Body Alcohol. Evidence “that the body can handle moderate amounts of alcohol — and I mean moderate — without injurious effect, and probably with some degree of advantage” came from Dr. Alexander Oscar Gettler, New York City’s chief toxicologist. It has been supposed that only tipplers have alcohol in their systems. Dr. Gettler took the brains, blood and liver of animals and humans who had never drunk spirituous beverages. For getting the human material he was in excellent position. As chief toxicologist he has shared in 30,000 autopsies. He can get fresh human tissue within 15 minutes after death. The evidence he presented at Buffalo indicated that the human brain normally contains a half drop of pure alcohol, the liver three drops, the blood five drops. Dogs have less alcohol in them than people, pigs less than dogs. That suggests to Dr. Gettler that the higher in evolution the animal, the more alcohol it naturally contains. He now is seeking to find what part of the body manufactures alcohol, and why.
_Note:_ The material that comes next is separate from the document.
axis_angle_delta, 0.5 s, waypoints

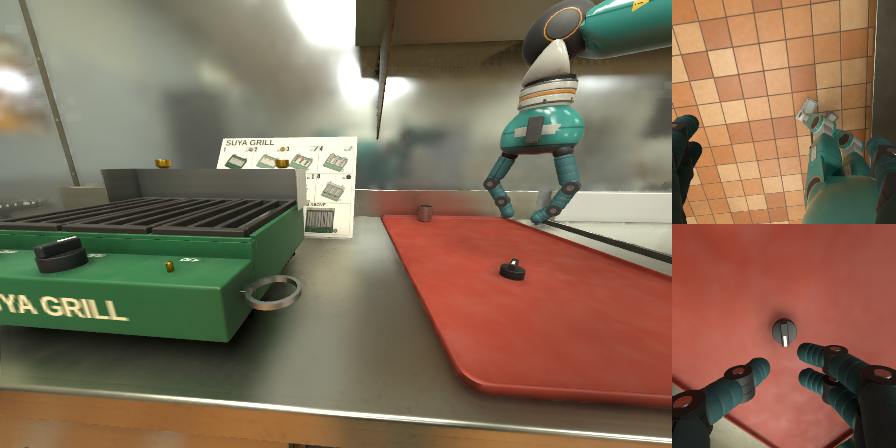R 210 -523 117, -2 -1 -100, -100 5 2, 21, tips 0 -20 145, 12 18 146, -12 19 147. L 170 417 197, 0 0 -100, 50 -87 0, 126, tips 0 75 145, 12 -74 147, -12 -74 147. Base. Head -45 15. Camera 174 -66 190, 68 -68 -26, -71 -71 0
Castor Oil Silk. By heating castor oil and an alkali and mixing the result with the motor anti-freeze compound called ethylene glycol, Wallace Hume Carothers and Julian W. Hill, du Pont chemists, produced an artificial silk fibre. Theirs is an entirely synthetic fibre. Rayon is natural cellulose processed by machine in imitation of the silk worm’s processing of cellulose for its cocoon. The Carothers-Hill fibre is as lustrous as real silk, stronger and more elastic than rayon fibres, as strong and elastic as real silk. It is too expensive to manufacture commercially, is mainly a demonstration of chemical knowledge and skill.

* Notably Dunlop Tire & Rubber Corp., Buffalo Foundry & Machine Co., Tonawanda Paper Co., Flexlume Corp., Consolidated Aircraft Corp., Curtiss Aeroplane & Motor Co., a power station of the Niagara Hudson system.